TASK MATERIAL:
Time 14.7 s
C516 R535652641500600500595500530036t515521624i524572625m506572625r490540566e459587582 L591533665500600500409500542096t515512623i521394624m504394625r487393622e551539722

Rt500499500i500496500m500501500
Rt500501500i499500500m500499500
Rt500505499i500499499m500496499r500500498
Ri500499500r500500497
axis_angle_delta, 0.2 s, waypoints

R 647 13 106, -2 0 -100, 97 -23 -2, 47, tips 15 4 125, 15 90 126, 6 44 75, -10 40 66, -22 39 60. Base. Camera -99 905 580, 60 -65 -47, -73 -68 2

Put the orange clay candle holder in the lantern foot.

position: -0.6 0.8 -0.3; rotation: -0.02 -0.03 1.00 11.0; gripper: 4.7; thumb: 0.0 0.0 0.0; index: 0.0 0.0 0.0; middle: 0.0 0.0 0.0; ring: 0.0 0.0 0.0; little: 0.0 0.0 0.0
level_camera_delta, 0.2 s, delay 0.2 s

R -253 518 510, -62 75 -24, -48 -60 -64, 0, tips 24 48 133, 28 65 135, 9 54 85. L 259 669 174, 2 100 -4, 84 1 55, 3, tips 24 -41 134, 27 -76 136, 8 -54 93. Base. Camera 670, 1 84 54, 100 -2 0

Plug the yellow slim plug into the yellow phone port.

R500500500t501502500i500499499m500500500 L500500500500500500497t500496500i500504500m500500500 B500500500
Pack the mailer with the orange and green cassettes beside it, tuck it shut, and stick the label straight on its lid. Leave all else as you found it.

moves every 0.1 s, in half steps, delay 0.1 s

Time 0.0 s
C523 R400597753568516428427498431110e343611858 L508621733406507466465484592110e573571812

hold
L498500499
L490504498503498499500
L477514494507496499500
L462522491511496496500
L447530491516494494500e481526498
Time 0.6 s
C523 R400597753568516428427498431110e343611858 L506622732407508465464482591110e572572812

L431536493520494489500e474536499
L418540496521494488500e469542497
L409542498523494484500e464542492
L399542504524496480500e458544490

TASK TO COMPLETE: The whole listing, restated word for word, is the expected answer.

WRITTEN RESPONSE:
Time 14.7 s
C516 R535652641500600500595500530036t515521624i524572625m506572625r490540566e459587582 L591533665500600500409500542096t515512623i521394624m504394625r487393622e551539722

Rt500499500i500496500m500501500
Rt500501500i499500500m500499500
Rt500505499i500499499m500496499r500500498
Ri500499500r500500497
axis_angle_delta, 0.2 s, waypoints

R 647 13 106, -2 0 -100, 97 -23 -2, 47, tips 15 4 125, 15 90 126, 6 44 75, -10 40 66, -22 39 60. Base. Camera -99 905 580, 60 -65 -47, -73 -68 2

Put the orange clay candle holder in the lantern foot.

position: -0.6 0.8 -0.3; rotation: -0.02 -0.03 1.00 11.0; gripper: 4.7; thumb: 0.0 0.0 0.0; index: 0.0 0.0 0.0; middle: 0.0 0.0 0.0; ring: 0.0 0.0 0.0; little: 0.0 0.0 0.0
level_camera_delta, 0.2 s, delay 0.2 s

R -253 518 510, -62 75 -24, -48 -60 -64, 0, tips 24 48 133, 28 65 135, 9 54 85. L 259 669 174, 2 100 -4, 84 1 55, 3, tips 24 -41 134, 27 -76 136, 8 -54 93. Base. Camera 670, 1 84 54, 100 -2 0

Plug the yellow slim plug into the yellow phone port.

R500500500t501502500i500499499m500500500 L500500500500500500497t500496500i500504500m500500500 B500500500
Pack the mailer with the orange and green cassettes beside it, tuck it shut, and stick the label straight on its lid. Leave all else as you found it.

moves every 0.1 s, in half steps, delay 0.1 s

Time 0.0 s
C523 R400597753568516428427498431110e343611858 L508621733406507466465484592110e573571812

hold
L498500499
L490504498503498499500
L477514494507496499500
L462522491511496496500
L447530491516494494500e481526498
Time 0.6 s
C523 R400597753568516428427498431110e343611858 L506622732407508465464482591110e572572812

L431536493520494489500e474536499
L418540496521494488500e469542497
L409542498523494484500e464542492
L399542504524496480500e458544490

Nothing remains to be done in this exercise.